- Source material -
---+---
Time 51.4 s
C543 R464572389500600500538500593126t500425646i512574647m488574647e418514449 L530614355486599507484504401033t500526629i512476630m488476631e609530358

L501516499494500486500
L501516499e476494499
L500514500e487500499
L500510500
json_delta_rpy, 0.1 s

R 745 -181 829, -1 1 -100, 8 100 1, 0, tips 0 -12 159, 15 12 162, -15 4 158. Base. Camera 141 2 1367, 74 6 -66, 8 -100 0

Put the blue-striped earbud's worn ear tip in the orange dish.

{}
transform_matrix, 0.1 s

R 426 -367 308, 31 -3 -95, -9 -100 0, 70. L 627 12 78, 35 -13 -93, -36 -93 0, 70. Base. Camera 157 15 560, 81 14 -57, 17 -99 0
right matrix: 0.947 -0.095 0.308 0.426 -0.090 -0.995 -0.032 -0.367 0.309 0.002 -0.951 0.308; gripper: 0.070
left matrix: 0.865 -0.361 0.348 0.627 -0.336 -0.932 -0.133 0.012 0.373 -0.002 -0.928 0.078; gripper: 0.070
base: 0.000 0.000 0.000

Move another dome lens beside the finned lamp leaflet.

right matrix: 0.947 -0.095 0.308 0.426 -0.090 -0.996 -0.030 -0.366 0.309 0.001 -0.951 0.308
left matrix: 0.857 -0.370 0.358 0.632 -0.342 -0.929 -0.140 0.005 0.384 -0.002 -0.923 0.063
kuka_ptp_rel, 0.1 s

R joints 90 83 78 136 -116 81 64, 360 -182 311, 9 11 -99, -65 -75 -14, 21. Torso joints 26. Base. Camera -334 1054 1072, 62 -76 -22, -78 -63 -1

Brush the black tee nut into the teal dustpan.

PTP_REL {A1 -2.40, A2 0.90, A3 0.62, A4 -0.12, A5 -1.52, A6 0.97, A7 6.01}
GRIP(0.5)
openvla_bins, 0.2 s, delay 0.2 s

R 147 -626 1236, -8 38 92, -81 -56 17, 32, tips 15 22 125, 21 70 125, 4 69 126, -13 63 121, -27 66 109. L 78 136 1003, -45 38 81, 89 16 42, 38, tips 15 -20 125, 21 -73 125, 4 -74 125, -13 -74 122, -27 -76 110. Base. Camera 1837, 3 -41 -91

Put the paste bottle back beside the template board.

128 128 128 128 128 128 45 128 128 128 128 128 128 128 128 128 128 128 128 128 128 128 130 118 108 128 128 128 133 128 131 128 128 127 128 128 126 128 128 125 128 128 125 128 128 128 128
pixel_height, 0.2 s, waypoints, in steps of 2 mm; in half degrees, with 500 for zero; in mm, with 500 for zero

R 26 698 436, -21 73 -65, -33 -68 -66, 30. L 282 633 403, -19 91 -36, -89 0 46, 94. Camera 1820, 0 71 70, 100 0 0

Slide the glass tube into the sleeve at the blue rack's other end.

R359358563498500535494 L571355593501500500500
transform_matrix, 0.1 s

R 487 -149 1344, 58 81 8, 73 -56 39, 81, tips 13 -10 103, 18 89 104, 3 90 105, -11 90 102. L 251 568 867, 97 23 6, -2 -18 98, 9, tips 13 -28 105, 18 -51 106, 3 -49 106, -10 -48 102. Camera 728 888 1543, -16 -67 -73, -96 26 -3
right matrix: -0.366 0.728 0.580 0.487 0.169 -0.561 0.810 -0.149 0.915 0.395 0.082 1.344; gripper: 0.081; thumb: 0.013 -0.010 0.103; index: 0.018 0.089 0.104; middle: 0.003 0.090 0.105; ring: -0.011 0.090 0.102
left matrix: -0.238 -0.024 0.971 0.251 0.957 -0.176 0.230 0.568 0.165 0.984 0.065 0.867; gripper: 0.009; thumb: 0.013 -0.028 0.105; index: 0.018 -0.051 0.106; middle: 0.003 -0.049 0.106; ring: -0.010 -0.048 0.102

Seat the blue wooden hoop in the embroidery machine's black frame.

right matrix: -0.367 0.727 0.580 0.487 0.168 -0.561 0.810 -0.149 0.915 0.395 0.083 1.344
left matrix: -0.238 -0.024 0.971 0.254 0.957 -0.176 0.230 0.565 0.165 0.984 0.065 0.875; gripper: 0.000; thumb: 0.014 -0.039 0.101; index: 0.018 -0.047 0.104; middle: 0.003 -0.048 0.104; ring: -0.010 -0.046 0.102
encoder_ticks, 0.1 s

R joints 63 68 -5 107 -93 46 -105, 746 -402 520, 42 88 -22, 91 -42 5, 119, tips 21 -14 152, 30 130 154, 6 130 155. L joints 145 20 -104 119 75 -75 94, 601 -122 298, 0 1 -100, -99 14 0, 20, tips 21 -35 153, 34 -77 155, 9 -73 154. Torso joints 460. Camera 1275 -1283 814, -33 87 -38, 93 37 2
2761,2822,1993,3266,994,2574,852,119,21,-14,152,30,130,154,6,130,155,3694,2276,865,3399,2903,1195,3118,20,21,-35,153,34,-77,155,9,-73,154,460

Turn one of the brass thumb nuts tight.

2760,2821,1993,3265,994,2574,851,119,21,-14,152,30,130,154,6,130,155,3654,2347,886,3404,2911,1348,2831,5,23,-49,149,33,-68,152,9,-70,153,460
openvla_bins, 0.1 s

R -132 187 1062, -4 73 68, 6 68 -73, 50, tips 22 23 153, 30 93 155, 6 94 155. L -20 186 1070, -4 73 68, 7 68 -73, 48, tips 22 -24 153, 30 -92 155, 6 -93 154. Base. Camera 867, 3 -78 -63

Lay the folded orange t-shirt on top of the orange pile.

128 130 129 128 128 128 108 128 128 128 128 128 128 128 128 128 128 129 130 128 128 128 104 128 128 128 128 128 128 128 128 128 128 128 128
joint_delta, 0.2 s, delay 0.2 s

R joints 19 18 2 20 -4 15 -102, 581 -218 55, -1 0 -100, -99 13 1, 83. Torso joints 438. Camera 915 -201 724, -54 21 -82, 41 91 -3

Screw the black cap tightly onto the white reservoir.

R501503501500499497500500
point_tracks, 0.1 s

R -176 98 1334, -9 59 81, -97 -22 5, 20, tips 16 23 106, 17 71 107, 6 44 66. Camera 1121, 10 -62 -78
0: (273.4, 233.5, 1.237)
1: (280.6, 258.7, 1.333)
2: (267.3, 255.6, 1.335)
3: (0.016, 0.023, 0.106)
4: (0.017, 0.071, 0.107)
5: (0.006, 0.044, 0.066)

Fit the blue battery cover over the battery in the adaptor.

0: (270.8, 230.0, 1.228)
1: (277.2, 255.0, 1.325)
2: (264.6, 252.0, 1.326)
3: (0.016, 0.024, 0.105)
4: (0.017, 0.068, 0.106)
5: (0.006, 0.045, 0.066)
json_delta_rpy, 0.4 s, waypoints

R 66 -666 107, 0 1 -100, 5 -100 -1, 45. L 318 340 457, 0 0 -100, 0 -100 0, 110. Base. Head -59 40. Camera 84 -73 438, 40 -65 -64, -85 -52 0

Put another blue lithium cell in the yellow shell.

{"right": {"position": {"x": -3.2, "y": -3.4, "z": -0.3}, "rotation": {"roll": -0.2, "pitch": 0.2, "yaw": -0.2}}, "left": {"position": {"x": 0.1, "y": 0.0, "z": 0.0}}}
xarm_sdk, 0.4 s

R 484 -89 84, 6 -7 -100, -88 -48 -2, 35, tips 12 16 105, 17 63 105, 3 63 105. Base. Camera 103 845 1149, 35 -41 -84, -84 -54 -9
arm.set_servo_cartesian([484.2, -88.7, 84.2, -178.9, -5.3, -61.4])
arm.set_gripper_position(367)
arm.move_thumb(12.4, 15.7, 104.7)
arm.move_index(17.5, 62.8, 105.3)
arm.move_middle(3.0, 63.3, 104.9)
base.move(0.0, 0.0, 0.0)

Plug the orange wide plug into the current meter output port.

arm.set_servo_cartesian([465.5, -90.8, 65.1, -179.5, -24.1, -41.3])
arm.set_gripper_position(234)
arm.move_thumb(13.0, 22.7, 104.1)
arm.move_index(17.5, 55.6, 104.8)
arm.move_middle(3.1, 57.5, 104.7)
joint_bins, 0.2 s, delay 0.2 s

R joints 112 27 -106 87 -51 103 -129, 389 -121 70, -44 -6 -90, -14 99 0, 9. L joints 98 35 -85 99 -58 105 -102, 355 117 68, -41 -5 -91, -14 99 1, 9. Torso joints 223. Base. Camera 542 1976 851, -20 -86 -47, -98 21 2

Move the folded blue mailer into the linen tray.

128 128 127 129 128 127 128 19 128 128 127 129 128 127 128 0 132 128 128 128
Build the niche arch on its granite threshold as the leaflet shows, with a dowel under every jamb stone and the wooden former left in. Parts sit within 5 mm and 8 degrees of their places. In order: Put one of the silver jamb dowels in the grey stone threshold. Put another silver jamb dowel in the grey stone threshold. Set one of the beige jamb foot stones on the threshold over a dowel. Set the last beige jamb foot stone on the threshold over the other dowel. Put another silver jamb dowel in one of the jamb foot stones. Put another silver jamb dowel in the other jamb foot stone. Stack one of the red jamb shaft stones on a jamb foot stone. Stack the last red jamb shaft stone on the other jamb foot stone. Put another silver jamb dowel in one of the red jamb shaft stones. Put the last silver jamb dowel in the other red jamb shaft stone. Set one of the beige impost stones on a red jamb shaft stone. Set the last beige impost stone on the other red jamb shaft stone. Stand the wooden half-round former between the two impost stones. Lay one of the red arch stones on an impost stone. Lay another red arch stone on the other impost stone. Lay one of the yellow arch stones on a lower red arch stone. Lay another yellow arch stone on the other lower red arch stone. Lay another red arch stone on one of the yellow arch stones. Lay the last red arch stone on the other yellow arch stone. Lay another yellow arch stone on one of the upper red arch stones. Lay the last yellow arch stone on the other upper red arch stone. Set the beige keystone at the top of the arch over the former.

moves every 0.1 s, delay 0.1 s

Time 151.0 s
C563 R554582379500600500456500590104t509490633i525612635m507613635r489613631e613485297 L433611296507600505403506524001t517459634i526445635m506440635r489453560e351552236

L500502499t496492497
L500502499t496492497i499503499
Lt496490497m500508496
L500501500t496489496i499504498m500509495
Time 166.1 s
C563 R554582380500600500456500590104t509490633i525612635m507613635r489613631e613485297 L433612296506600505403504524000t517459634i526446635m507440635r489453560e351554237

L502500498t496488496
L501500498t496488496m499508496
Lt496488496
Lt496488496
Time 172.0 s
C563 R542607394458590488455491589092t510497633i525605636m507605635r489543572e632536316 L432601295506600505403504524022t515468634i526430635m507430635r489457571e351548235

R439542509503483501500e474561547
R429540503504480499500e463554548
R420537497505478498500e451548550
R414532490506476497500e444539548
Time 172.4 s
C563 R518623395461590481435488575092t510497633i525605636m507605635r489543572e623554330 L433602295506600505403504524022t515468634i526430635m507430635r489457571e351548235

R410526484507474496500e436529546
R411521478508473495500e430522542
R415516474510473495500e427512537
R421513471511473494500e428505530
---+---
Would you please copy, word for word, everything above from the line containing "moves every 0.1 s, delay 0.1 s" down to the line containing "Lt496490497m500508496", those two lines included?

moves every 0.1 s, delay 0.1 s

Time 151.0 s
C563 R554582379500600500456500590104t509490633i525612635m507613635r489613631e613485297 L433611296507600505403506524001t517459634i526445635m506440635r489453560e351552236

L500502499t496492497
L500502499t496492497i499503499
Lt496490497m500508496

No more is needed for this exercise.